Sometimes it’s hard. Consider the case of Joel Youngblood. Youngblood made baseball history by getting a hit in two different cities, for two different teams, against two Hall of Fame pitchers, all on the same day in 1982.

To understand baseball better, you need to watch the classic Abbott and Costello “Who’s on first?” routine. Any confusion you may have should be cleared up soon.

Identity can be a challenge for a team or a player. In life, we need more, something deeper. Henri Nouwen wrote: “Spiritual identity means we are not what we do or what people say about us. And we are not what we have. We are the beloved daughters and sons of God.”

Creature finds himself in relationship with Creator, discovering the most exciting answers to two crucial questions: ‘Who am I?’ ‘What is my purpose?’ Paul knew where our identity should be found: “For to me, to live is Christ.”

Rich!

We’re rich! Can you believe it? We just got this very personal letter from a guy in Nigeria, who I am sure is destined to be a really good friend. He wants to give us $3 million. $3 million!

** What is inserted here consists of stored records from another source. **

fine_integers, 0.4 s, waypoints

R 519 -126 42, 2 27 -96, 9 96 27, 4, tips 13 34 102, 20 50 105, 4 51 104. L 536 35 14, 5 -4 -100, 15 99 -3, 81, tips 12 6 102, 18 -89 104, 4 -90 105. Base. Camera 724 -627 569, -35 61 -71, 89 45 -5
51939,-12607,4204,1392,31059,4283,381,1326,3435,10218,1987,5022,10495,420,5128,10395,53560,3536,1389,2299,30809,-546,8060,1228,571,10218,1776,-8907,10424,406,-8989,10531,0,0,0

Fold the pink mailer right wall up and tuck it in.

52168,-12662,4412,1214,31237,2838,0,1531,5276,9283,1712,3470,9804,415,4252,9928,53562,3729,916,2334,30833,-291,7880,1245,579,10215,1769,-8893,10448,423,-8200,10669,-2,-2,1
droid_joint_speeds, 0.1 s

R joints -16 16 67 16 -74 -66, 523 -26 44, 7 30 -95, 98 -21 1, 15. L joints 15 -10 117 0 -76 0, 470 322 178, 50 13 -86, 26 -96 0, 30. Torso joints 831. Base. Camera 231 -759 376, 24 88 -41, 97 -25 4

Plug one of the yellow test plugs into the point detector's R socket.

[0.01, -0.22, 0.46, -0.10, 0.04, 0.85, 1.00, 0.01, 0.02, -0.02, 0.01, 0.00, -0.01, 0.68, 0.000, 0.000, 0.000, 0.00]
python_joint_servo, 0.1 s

He is doing this out of the goodness of his heart because he wants us to be happy. I can be happy with $3 million, can’t you? The details are a bit fuzzy … something about needing our financial information so that the transfer can be handled without any problems. I am so excited just thinking about all the things we can buy with that money!

Oh, you’ve heard from him too. He must have lots of friends and lots of money. What a guy!

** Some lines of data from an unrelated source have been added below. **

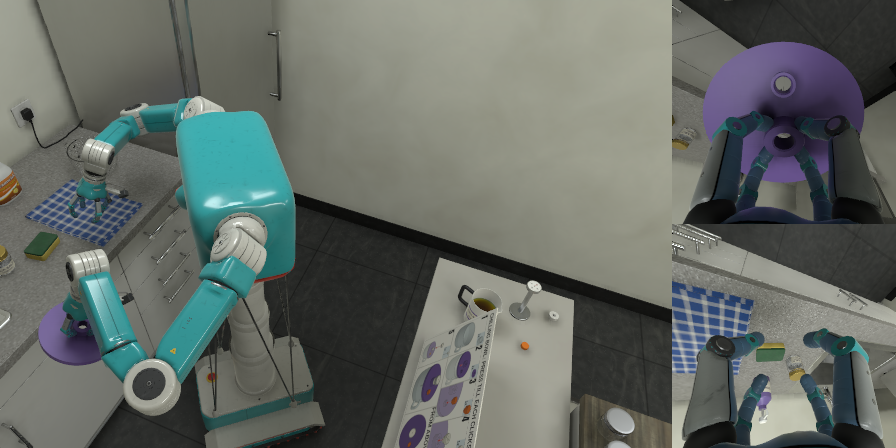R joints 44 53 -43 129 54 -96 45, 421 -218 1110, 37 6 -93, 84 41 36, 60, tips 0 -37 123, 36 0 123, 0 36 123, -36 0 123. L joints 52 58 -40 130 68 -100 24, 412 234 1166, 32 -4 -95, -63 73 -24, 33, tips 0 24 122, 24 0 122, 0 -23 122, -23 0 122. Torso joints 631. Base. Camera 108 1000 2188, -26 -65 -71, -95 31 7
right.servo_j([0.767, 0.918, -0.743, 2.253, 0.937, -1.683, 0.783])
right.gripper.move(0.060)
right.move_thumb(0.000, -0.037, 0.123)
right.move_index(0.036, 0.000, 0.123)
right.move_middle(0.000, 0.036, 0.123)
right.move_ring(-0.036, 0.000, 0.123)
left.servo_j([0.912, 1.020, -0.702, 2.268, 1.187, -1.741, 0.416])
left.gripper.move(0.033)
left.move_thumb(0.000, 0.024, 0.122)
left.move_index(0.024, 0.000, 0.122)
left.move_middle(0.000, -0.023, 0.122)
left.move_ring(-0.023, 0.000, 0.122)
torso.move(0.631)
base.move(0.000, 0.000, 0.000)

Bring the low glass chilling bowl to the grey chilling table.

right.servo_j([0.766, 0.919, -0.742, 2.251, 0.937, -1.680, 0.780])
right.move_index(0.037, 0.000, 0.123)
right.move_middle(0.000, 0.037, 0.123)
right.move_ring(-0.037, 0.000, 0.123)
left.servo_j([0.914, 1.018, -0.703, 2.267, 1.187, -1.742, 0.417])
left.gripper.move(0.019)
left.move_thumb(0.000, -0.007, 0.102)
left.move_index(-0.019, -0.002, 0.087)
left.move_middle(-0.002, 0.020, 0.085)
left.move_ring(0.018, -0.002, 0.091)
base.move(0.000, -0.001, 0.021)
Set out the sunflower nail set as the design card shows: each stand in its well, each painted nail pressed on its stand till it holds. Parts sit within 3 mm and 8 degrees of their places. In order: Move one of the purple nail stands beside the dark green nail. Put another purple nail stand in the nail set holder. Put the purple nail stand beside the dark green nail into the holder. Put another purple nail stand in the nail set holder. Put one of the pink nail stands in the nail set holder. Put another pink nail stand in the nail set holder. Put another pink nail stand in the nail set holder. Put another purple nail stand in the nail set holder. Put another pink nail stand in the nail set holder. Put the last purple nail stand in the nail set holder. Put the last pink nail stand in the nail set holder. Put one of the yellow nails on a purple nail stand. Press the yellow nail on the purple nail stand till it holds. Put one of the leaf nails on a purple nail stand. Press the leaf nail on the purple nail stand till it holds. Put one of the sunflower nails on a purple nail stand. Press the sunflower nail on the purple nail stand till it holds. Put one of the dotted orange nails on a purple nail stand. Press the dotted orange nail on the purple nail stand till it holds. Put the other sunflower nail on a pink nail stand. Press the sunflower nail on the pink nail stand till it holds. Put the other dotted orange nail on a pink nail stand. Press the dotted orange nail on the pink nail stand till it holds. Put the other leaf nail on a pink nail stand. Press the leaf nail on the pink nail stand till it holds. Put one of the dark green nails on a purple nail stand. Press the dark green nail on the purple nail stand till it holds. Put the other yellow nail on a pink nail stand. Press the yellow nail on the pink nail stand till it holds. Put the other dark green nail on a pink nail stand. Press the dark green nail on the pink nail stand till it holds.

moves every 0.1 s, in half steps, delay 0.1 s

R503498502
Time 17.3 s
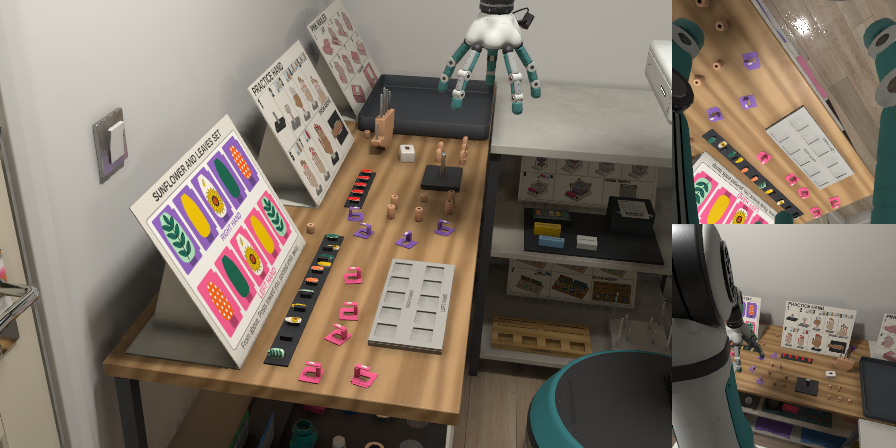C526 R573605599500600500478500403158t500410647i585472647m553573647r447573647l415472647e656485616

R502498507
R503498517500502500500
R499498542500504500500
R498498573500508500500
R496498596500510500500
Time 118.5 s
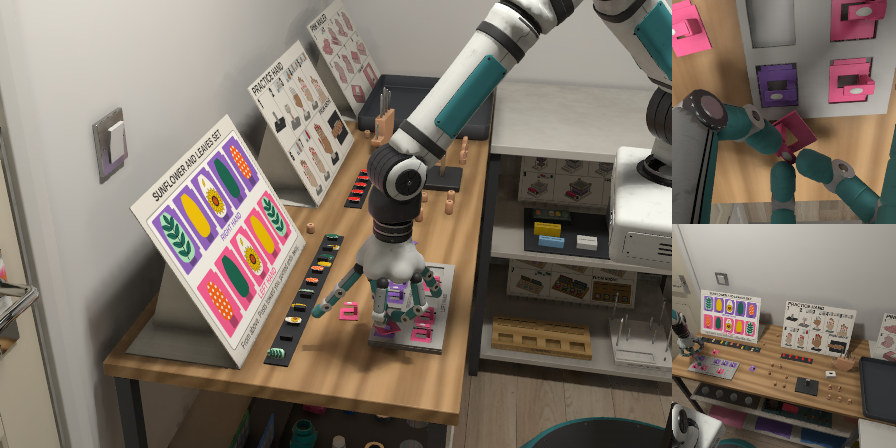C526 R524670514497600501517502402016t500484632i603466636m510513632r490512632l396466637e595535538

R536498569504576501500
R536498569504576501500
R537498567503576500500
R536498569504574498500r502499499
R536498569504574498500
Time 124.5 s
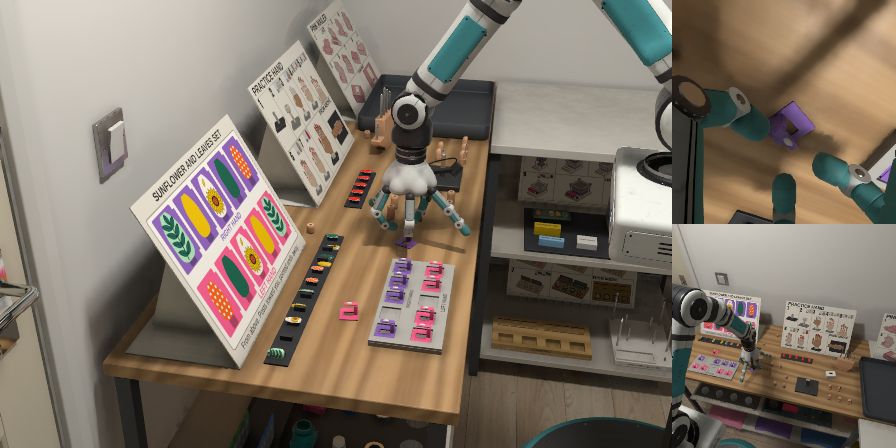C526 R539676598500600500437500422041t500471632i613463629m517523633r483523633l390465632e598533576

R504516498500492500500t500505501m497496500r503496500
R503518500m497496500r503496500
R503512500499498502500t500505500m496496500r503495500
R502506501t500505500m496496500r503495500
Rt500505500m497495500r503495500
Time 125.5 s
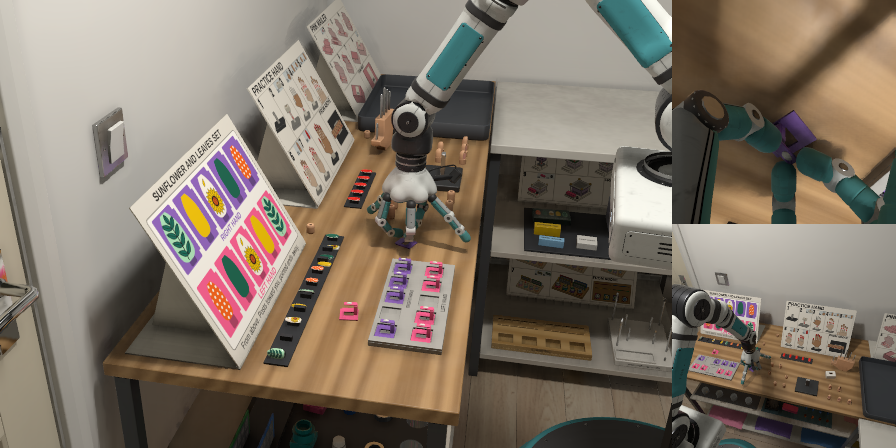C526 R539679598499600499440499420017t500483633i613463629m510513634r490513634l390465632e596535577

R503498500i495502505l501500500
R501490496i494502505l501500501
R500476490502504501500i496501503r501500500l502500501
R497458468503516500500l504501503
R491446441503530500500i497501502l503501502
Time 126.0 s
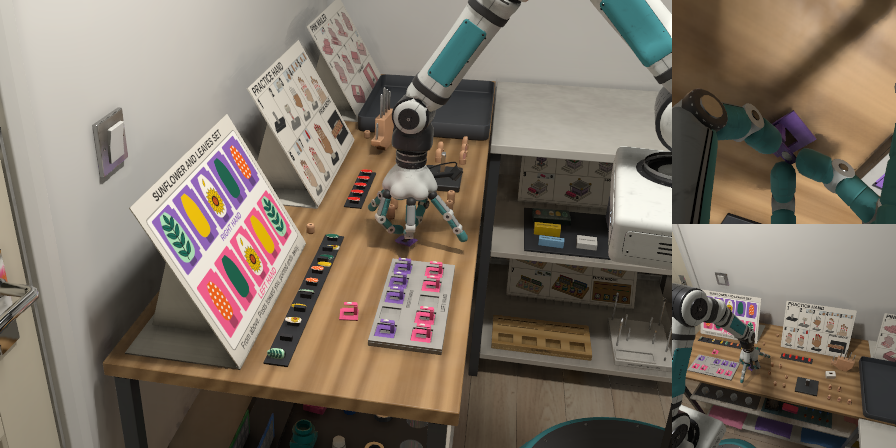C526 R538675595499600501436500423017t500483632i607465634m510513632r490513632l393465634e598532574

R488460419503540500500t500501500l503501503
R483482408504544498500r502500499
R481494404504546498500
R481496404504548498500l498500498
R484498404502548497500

Somebody must have taken the bait. Somebody has had his/her bank account drained by this scam. I hope they catch the guy and all the rest just like him … but they won’t.

I only know one get-rich scheme that works. There was this other guy wo sent me a letter. He spoke about treasure and inheritance and abundant life. He wasn’t trying to get into my bank account; He was trying to get into my heart. He promised me something money couldn’t buy and I couldn’t earn. It was worth far more than any earthly wealth could acquire.

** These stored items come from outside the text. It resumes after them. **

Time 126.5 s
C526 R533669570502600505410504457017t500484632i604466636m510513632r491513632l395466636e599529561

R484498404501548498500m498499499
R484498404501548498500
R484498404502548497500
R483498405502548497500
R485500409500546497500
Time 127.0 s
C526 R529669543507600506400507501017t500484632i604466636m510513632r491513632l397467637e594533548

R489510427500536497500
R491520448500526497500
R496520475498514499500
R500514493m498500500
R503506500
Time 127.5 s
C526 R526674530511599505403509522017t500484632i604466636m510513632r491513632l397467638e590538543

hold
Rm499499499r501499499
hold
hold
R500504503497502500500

His letter wasn’t a scam letter; it was a love letter. He didn’t just address it to me. He wanted everybody to read it. He wanted everybody to know it was meant for each of us.

I am rich. I am a joint heir with the King of kings and the Lord of lords. I hope you are, too.

Slow is good

In 1989, Carlo Petrini launched a global, grassroots organization “dedicated to preventing the disappearance of local food cultures and traditions, counteracting the rise of fast life and combating people’s dwindling interest in the food they eat, where it comes from, and how our food choices affect world around us.” Slow food … they have a chapter in Atlanta and involve people in 160 countries around the world.

Slow is good, right? In a hurried world, it makes sense to do more than just take your time eating well. We were not designed to live at this pace. The price tag for our mile-a-minute lifestyles is staggering. Suffering from information overload, we find it increasingly difficult to process what we need to know when we need to know it. The ravages of stress and pressure take their toll, and that’s just with our kids! 72% of adults say they feel stressed most of the time.

Here’s a test: Complete this statement – “I don’t have time to ……”

Often the answer has to do with sleep, exercise, choosing and eating food, time alone, time with friends or family, time to focus on spiritual matters.

Fatigue is not our friend. The physical, emotional, mental, and spiritual strain wears us out. We are more susceptible to depression. The lack of motivation for needed change leaves us feeling sad and hopeless. Our brain function is impaired. Feelings of guilt, resentment, and agitation grow.

I’m no psychiatrist and I haven’t spent a night at a Holiday Inn, but I do know we don’t have to live on this treadmill all our lives. The psalmist urged us to cease striving, be silent and remember who is God (Psalm 46). Why is that important? Because “God is our refuge and strength, always ready to help in times of trouble” (Psalm 46:1). Because Jesus invited us: “Come to Me, all of you who are weary and carry heavy burdens, and I will give you rest” (Matthew 11:28). Because Paul wrote to the Philippians: “My God shall supply all your needs according to His riches in glory in Christ Jesus” (Philippians 4:19).

It makes sense. The One who made us knows exactly what we need.